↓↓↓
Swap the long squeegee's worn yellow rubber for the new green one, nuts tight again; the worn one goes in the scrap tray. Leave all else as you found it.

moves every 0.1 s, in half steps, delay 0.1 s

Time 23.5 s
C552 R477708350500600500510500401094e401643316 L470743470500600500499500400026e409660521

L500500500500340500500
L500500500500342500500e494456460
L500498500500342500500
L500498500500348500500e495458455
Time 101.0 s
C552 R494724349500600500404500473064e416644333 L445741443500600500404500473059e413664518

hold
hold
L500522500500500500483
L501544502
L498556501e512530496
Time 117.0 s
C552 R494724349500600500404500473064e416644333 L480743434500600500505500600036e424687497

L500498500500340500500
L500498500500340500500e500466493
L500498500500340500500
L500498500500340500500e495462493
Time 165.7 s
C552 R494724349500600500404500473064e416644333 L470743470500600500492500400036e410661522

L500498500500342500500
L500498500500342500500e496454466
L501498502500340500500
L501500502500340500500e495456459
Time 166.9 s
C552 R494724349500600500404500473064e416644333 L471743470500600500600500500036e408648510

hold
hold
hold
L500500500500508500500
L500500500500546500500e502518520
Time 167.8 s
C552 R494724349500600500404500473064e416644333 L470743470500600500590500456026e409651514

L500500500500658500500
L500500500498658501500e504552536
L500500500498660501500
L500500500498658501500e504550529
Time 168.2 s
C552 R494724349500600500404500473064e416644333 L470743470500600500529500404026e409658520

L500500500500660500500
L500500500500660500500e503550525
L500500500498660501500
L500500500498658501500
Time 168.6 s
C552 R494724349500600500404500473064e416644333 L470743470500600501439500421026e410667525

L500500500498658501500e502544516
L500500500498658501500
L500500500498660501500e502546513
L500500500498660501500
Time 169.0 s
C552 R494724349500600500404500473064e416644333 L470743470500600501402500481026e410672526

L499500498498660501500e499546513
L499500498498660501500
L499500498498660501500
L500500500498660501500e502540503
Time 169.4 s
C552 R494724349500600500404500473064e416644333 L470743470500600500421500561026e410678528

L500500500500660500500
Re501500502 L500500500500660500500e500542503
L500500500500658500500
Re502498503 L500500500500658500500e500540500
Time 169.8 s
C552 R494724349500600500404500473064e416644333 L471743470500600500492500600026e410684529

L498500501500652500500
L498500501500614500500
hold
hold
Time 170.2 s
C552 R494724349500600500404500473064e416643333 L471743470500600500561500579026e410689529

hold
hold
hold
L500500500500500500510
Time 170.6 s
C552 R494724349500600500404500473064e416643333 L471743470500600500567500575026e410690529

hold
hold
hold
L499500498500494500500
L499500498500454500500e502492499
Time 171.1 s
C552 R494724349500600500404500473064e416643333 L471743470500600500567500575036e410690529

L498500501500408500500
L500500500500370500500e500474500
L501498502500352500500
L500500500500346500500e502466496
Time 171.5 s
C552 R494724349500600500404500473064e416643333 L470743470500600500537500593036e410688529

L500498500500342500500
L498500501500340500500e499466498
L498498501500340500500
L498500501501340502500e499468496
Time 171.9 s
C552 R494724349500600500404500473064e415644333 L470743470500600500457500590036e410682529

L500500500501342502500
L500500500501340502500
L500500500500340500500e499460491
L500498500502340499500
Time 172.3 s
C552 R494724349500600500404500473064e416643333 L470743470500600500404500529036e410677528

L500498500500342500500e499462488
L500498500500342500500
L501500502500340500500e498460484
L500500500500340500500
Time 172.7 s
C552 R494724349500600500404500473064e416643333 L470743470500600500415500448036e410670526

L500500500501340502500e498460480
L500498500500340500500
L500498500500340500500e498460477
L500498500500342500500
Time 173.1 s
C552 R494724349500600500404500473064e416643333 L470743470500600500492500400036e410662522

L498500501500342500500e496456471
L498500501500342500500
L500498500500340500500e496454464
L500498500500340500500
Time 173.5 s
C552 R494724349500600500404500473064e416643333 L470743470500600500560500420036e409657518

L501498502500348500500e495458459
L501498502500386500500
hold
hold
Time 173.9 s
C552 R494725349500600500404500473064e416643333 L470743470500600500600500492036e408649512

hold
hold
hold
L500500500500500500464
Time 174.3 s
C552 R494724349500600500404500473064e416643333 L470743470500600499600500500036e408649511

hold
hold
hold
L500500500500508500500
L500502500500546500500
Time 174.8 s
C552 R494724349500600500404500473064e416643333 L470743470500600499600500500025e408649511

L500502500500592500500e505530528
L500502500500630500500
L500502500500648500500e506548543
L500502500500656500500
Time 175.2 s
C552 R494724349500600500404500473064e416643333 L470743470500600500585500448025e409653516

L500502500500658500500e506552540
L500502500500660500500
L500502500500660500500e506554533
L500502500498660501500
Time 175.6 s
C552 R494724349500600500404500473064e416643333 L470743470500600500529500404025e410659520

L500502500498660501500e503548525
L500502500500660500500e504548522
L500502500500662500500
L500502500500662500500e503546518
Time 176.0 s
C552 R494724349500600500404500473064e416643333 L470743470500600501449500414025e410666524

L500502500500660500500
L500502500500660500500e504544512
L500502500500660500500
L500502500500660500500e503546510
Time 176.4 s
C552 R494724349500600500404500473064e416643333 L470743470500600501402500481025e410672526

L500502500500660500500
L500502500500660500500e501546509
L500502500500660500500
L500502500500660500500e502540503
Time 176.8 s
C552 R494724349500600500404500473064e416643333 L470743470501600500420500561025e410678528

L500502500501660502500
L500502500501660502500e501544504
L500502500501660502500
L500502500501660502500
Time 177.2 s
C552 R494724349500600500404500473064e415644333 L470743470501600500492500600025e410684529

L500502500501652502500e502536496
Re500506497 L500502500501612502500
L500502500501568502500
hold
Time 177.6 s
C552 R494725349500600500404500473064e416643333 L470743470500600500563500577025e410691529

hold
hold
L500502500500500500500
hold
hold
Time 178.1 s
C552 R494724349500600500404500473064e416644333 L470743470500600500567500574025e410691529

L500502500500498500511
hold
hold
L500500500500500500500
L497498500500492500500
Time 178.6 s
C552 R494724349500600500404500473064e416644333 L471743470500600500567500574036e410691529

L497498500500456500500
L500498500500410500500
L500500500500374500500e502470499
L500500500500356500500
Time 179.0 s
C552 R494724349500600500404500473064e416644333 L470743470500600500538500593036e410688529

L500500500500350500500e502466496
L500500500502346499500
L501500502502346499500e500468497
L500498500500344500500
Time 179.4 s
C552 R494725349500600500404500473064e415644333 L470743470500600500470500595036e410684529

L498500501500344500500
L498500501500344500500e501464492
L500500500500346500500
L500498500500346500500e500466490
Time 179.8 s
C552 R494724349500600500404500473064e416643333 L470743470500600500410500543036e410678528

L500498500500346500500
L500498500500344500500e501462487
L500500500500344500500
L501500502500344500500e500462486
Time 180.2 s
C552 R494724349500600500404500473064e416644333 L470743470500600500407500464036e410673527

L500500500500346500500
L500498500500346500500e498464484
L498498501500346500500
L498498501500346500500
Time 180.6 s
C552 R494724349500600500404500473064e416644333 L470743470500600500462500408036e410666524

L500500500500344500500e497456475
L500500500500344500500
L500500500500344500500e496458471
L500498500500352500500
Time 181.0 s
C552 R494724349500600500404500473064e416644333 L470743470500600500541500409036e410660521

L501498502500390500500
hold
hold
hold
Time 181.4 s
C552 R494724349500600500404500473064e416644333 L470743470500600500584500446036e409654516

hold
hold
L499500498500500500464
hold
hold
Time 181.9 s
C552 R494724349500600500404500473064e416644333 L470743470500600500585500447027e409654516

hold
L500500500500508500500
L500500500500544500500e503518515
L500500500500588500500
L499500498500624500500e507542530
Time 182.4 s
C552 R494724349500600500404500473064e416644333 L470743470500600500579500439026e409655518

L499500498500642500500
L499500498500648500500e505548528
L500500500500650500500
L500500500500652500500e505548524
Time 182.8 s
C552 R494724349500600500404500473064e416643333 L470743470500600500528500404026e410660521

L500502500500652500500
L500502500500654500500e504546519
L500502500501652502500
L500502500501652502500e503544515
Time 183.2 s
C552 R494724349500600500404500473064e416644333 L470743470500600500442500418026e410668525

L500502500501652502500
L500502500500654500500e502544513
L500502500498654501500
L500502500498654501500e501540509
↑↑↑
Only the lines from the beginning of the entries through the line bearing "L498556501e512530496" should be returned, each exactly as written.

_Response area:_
Swap the long squeegee's worn yellow rubber for the new green one, nuts tight again; the worn one goes in the scrap tray. Leave all else as you found it.

moves every 0.1 s, in half steps, delay 0.1 s

Time 23.5 s
C552 R477708350500600500510500401094e401643316 L470743470500600500499500400026e409660521

L500500500500340500500
L500500500500342500500e494456460
L500498500500342500500
L500498500500348500500e495458455
Time 101.0 s
C552 R494724349500600500404500473064e416644333 L445741443500600500404500473059e413664518

hold
hold
L500522500500500500483
L501544502
L498556501e512530496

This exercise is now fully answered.